"De Indiërs denken dat het helpt om je neus en mond te bedekken, dus doe ik dat op straat." Foto: Mary Munnik

Texelse Mary door corona vast in India

Mary Munnik, werkzaam bij strandpaviljoen Paal 9, vertrok in december voor een rondreis van drie maanden naar India. De coronacrisis gaf een onprettige wending aan haar reis. In de stad Goa is een lockdown ingesteld. Het betekent dat Mary vastzit in een vreemd land.

"Mijn terugvlucht stond gepland op 26 maart, maar deze werd gecanceld. In het begin was in India nog nauwelijks sprake van corona en in Goa helemaal niet, dus ik dacht goed te zitten. Zondag 22 maart werd in Goa een dag curfew opgelegd. Voor die dag heb ik eten ingeslagen. Maar dit werd verlengd met drie dagen, iedereen was onvoorbereid en had te weinig eten in huis. Op 24 maart werd landelijk een lockdown van 21 dagen opgelegd. Op 25 maart werden alle binnenlandse vluchten gestopt en er was geen verkeer naar buiten Goa meer mogelijk."

En zodoende zit Mary Munnik vast in India, waar ze verblijft in een hotel.
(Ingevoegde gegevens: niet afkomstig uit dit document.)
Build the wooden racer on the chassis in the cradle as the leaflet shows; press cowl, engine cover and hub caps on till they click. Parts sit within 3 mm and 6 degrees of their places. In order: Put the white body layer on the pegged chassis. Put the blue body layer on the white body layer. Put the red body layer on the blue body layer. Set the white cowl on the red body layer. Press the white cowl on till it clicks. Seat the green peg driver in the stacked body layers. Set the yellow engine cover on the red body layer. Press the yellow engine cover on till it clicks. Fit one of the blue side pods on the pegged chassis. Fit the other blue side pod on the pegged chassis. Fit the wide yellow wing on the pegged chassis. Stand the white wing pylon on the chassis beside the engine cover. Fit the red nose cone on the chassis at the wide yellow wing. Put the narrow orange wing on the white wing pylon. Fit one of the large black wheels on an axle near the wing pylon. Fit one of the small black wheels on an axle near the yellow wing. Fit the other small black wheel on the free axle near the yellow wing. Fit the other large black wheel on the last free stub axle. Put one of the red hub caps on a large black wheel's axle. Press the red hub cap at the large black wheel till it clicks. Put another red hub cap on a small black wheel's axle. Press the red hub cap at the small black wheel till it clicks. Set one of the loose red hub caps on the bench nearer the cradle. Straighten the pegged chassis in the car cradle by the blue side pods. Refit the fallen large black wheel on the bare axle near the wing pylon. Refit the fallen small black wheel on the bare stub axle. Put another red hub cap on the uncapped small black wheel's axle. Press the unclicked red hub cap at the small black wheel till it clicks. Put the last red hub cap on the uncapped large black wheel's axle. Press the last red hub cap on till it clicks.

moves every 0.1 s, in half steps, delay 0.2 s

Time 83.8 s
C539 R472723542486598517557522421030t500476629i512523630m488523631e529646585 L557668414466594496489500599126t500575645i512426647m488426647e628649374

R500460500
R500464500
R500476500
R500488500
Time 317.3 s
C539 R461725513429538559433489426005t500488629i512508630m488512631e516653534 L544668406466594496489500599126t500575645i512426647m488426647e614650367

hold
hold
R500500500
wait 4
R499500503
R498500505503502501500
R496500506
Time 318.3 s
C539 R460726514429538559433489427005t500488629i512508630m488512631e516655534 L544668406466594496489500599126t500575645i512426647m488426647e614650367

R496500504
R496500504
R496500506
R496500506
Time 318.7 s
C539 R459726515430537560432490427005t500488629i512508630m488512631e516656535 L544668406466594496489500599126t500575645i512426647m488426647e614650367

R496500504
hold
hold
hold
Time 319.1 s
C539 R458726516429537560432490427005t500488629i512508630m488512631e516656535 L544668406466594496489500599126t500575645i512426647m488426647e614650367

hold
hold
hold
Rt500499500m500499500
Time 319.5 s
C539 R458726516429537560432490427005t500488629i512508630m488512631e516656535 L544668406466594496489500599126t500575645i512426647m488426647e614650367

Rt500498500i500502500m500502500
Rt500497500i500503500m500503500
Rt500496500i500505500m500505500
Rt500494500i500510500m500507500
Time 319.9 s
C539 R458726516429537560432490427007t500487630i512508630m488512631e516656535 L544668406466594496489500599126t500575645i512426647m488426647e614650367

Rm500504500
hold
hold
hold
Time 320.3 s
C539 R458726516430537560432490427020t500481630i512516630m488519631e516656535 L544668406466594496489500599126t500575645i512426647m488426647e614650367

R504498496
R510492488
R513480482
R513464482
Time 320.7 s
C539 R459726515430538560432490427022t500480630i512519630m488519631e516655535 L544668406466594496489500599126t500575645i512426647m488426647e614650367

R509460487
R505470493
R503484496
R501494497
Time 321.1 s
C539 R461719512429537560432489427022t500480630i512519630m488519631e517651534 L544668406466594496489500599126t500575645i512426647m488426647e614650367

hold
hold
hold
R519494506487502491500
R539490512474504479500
Daar heeft ze nog geluk mee, in andere oorden werden buitenlanders uit het hotel gezet. "Ik ken iemand hier die dat ook is overkomen. Mijn hotel werkte eerst ook niet mee. Indiërs denken dat wij het virus hebben. Ik moest ik er zelf op uit om eten te regelen, maar dat is nu veranderd. Ze vonden het toch beter dat ik er niet te vaak op uit ging in het hotel. Ze doen boodschappen voor me, we delen wat er te krijgen valt en ze koken 's avonds."

Chaos

Volgens Mary is het chaos in de stad. "Na de lockdown gingen winkels verplicht dicht. De Politie met bamboerietjes sloeg mensen die zich niet hielden aan het straatverbod. Vervolgens besloot de chief-minister van Goa dat winkels wel open mochten, maar dat durven ze niet, want ze zijn bang voor stampij." Inmiddels zijn er winkels open, maar rustig is het allerminst. "Nu zijn er lange rijen voor winkels, er is een beperkt aanbod, de prijzen stijgen. Vrachtwagens mochten niet leveren, waardoor er schaarste is ontstaan." Hoewel de situatie chaotisch is, blijft Mary rustig. "Ik heb acht jaar in Kabul, Afghanistan gezeten. Ik kan wel wat hebben. Vannacht gaan er enkele repatriëringsvluchten, maar ik heb daarover niets gehoord van de ambassade. Ik vind ook dat medische gevallen prioriteit hebben."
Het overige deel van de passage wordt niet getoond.